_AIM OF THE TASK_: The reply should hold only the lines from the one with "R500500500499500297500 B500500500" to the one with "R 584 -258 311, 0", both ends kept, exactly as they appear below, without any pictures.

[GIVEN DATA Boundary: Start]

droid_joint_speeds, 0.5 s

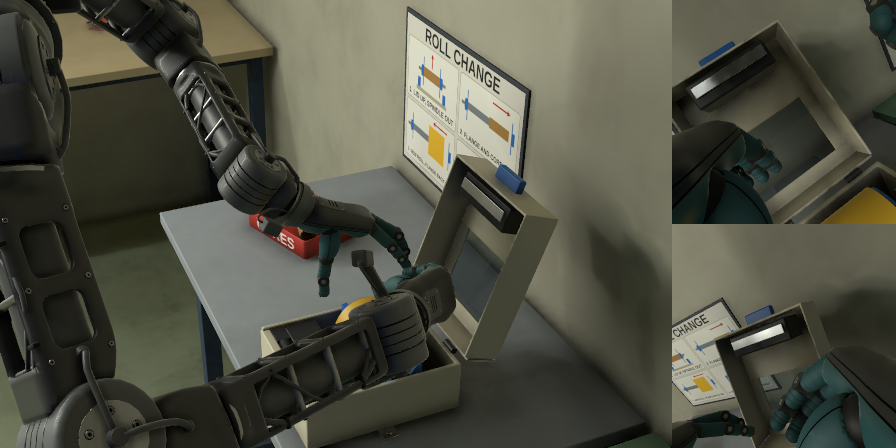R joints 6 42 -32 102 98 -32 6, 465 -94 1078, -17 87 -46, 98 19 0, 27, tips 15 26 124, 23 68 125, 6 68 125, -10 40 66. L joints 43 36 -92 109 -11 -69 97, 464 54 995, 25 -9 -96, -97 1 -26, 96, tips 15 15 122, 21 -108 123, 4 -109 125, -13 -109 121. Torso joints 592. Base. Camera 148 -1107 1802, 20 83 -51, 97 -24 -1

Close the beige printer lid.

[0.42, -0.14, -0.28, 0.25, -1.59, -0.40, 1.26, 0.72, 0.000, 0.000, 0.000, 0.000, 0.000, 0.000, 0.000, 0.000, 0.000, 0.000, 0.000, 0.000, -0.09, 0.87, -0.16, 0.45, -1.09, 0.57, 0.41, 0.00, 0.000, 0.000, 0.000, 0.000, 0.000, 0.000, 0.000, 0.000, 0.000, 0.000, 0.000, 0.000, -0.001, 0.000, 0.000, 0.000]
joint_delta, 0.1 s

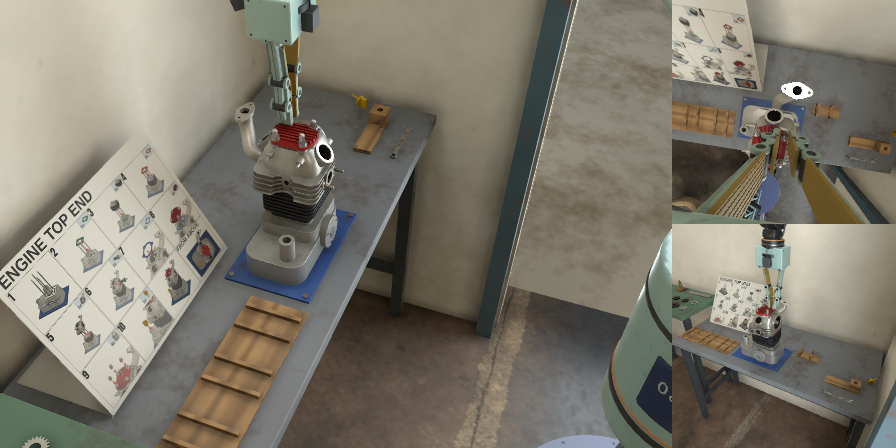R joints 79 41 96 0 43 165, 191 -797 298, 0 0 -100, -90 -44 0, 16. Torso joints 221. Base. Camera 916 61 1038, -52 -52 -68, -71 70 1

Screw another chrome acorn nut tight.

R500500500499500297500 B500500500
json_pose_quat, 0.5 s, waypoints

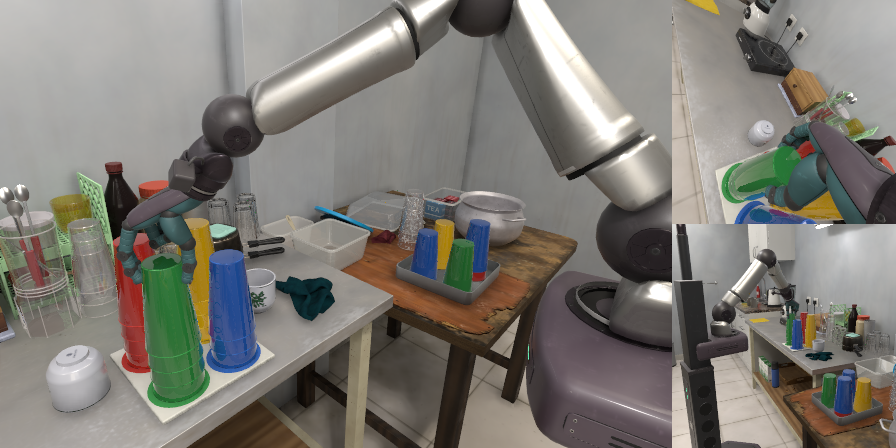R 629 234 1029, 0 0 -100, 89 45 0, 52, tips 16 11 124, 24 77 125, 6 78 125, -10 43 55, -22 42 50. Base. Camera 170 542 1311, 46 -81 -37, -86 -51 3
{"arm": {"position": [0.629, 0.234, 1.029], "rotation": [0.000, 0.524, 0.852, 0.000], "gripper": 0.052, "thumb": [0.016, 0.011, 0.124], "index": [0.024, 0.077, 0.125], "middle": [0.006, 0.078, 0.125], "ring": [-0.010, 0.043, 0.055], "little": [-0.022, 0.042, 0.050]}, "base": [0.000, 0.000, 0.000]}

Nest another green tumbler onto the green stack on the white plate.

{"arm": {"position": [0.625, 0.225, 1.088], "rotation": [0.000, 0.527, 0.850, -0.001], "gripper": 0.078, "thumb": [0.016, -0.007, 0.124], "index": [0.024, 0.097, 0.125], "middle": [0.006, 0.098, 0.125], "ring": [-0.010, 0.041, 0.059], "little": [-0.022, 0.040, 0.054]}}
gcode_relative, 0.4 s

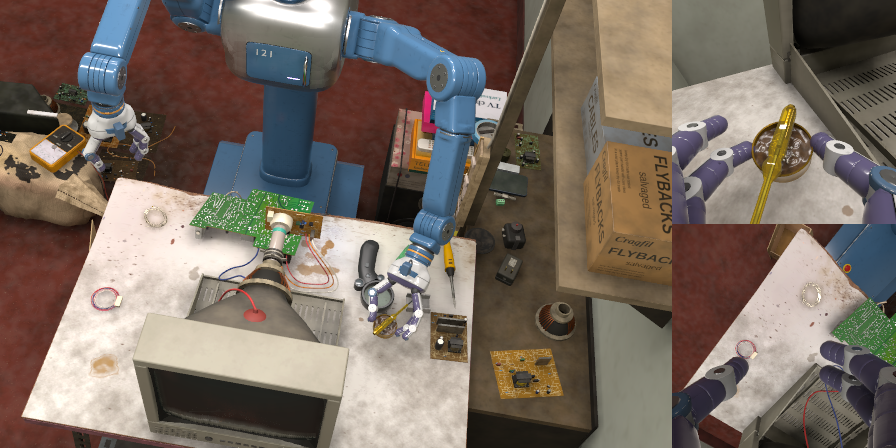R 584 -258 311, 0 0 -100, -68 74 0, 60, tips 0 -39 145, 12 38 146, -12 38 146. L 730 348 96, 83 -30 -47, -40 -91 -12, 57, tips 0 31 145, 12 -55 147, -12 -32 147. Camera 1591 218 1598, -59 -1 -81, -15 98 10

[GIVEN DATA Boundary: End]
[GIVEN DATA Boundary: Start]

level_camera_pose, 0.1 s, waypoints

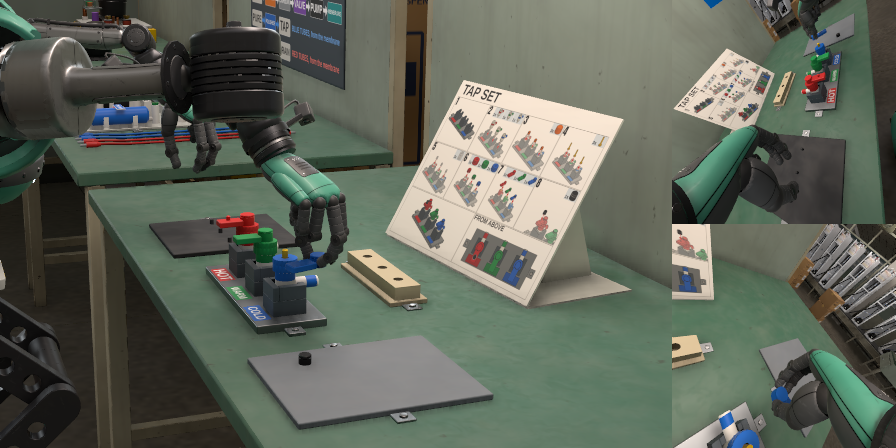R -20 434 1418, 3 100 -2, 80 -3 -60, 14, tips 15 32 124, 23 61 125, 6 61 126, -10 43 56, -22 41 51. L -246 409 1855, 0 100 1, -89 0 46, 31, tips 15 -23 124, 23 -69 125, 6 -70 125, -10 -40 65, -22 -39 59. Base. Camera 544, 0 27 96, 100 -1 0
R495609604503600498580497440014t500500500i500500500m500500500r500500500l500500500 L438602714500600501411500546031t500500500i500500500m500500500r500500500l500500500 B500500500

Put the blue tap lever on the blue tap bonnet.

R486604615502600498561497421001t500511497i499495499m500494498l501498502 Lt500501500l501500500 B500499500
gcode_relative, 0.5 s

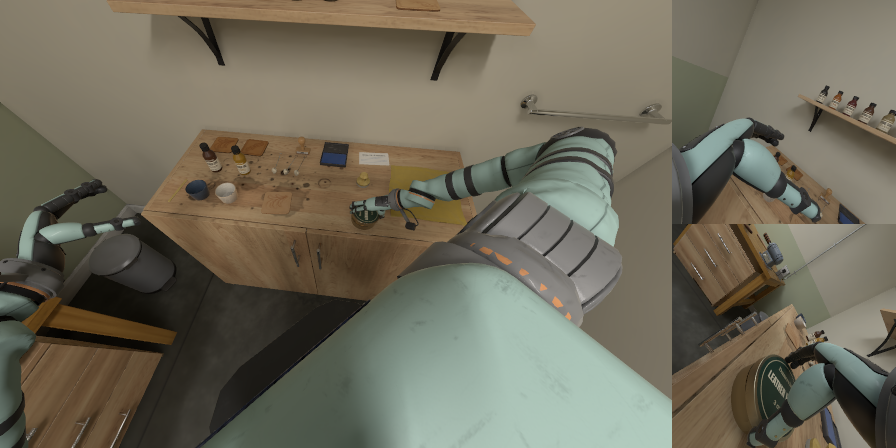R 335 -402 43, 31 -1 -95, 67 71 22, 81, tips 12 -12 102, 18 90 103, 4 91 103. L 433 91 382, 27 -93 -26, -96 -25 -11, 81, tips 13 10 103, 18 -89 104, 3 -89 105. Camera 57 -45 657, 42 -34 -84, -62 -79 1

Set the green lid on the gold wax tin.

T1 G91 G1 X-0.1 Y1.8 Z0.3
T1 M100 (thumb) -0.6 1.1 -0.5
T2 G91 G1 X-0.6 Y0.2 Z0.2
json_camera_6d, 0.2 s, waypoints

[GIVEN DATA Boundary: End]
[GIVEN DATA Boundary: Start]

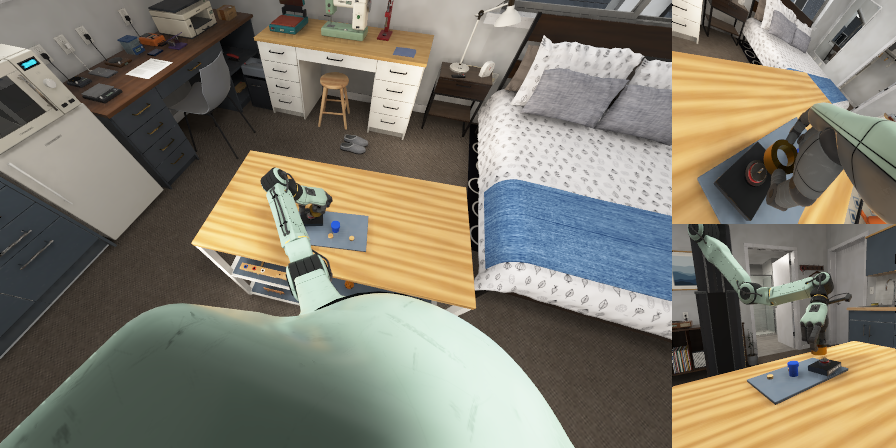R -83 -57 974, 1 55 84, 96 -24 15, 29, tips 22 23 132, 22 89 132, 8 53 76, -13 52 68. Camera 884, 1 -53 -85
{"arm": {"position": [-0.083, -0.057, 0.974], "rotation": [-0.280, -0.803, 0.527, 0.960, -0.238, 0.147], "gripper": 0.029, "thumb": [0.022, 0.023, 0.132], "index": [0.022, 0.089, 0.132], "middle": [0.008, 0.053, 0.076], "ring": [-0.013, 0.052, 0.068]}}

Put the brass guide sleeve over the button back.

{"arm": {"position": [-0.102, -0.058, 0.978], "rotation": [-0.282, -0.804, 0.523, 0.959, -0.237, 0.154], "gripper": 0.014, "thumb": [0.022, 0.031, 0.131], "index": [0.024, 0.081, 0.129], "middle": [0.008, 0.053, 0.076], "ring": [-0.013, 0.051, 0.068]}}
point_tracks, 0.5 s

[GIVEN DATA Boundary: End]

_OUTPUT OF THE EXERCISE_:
R500500500499500297500 B500500500
json_pose_quat, 0.5 s, waypoints

R 629 234 1029, 0 0 -100, 89 45 0, 52, tips 16 11 124, 24 77 125, 6 78 125, -10 43 55, -22 42 50. Base. Camera 170 542 1311, 46 -81 -37, -86 -51 3
{"arm": {"position": [0.629, 0.234, 1.029], "rotation": [0.000, 0.524, 0.852, 0.000], "gripper": 0.052, "thumb": [0.016, 0.011, 0.124], "index": [0.024, 0.077, 0.125], "middle": [0.006, 0.078, 0.125], "ring": [-0.010, 0.043, 0.055], "little": [-0.022, 0.042, 0.050]}, "base": [0.000, 0.000, 0.000]}

Nest another green tumbler onto the green stack on the white plate.

{"arm": {"position": [0.625, 0.225, 1.088], "rotation": [0.000, 0.527, 0.850, -0.001], "gripper": 0.078, "thumb": [0.016, -0.007, 0.124], "index": [0.024, 0.097, 0.125], "middle": [0.006, 0.098, 0.125], "ring": [-0.010, 0.041, 0.059], "little": [-0.022, 0.040, 0.054]}}
gcode_relative, 0.4 s

R 584 -258 311, 0 0 -100, -68 74 0, 60, tips 0 -39 145, 12 38 146, -12 38 146. L 730 348 96, 83 -30 -47, -40 -91 -12, 57, tips 0 31 145, 12 -55 147, -12 -32 147. Camera 1591 218 1598, -59 -1 -81, -15 98 10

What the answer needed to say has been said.